Once you decide the information is no longer valid in near future, signal this state by entering the deprecated state. If it is no longer valid, the document finally arrived in the end state removed.
Please notice that the first three states define a stage within the process the document is in, while the other states actually define a state the document has already achieved.
The first four stages are based on Use Cases: Requirements in Context (Daryl Kulak, Eamonn Guiney). The authors defines those stages to iteratively develop use cases. But we think those stages also help to create documents of any type.

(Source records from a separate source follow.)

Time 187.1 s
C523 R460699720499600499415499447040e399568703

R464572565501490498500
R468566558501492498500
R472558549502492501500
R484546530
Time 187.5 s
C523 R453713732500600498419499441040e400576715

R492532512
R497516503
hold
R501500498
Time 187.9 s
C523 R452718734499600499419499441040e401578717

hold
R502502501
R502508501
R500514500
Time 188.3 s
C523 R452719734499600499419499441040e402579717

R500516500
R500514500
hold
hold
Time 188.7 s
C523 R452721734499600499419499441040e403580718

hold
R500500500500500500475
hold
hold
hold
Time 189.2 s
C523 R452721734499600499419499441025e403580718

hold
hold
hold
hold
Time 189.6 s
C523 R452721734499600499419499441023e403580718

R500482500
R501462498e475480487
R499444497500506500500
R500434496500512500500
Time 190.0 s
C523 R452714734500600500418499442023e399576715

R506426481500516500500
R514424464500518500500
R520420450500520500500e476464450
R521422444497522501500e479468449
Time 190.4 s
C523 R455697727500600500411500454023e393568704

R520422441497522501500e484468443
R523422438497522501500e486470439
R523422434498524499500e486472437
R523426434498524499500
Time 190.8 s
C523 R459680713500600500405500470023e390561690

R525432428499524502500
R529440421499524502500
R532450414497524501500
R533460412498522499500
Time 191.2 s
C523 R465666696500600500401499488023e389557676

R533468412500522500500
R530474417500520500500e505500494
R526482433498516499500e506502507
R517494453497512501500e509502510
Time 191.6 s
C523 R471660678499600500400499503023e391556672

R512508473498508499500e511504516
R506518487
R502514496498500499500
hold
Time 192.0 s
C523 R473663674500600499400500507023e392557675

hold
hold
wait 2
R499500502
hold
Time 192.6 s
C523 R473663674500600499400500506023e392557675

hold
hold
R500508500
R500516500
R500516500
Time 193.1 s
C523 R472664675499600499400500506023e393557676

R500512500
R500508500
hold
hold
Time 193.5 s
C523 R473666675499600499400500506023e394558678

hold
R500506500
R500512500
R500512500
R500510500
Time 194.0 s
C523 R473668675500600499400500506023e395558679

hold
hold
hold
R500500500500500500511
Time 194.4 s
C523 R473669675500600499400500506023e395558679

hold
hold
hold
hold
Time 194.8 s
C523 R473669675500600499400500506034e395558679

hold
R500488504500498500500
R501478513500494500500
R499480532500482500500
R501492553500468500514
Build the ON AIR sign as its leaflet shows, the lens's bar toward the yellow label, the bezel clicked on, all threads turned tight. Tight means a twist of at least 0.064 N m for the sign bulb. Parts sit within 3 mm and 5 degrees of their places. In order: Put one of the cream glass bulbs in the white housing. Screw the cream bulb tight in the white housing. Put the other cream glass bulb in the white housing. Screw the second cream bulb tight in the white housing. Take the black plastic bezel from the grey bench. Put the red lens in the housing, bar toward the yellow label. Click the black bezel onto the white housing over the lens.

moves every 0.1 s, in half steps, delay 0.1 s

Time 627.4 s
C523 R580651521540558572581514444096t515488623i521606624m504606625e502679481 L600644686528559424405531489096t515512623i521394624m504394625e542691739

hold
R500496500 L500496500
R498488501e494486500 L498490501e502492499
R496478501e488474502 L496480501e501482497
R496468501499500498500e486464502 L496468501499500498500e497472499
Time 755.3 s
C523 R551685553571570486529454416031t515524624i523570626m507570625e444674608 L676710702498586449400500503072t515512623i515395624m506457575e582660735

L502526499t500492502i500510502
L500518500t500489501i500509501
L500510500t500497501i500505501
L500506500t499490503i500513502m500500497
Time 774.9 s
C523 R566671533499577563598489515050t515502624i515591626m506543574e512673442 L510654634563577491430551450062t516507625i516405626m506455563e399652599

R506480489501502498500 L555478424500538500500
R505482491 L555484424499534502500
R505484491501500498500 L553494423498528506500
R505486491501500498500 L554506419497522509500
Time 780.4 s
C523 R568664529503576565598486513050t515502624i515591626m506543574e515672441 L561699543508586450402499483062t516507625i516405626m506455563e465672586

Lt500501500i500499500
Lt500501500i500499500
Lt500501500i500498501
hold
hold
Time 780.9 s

The values for the iteration property are predefined by the Iteration Macro. If these iteration stages do not satisfy your requirements, you may add an iteration type doctype and reference these with a Name List Macro. The drawback of this approach is that the valid values are not listed in a dropdown, but you can define the stages you want to use.
While Subject, Categories, and Tags are typically supported by all doctypes, the Type property refers to a document type specific type. Therefore there is typically a specific doctype type for that type (like the Role Type), while the documents for subjects, categories, and tags are shared by all doctypes.
Example Type on Role Doctype
There is a Role Type that allows to group roles by their type. There may be administrator roles and user roles. The type
Administrator and the type
User will not be shared with any other document types.
Do not be confused that there is a Tag Type to group tags. You can also tag documents of doctype Tag with the Tags property. The Type property of a tag document will point to a document of type Tag Type.
The sponsors property allow to specify which stakeholders take interest in creating and optionally maintaining a particular document.
This information is not relevant for every type of document. There is typically no need to specify which stakeholder is interested in the description of a user's role or a given category. But for topics, architecture decisions, or volumes (e.g. the arc42 Template) it helps to define the audience who is willing to provide resources.
The sort key is the primary tool for sorting documents displayed in a list or on a table. Usually the documents are sorted by name, but sometimes you want to impose a semantic order on the documents. For instance you have a collection of documents that introduce a reader into a given topic. The order of the documents is typically not the lexicographical order imposed by the name.
For further information please refer to Using Sort Keys.
Special Document Properties
List of properties valid on document level.
- Controls the start number of the first heading on a page.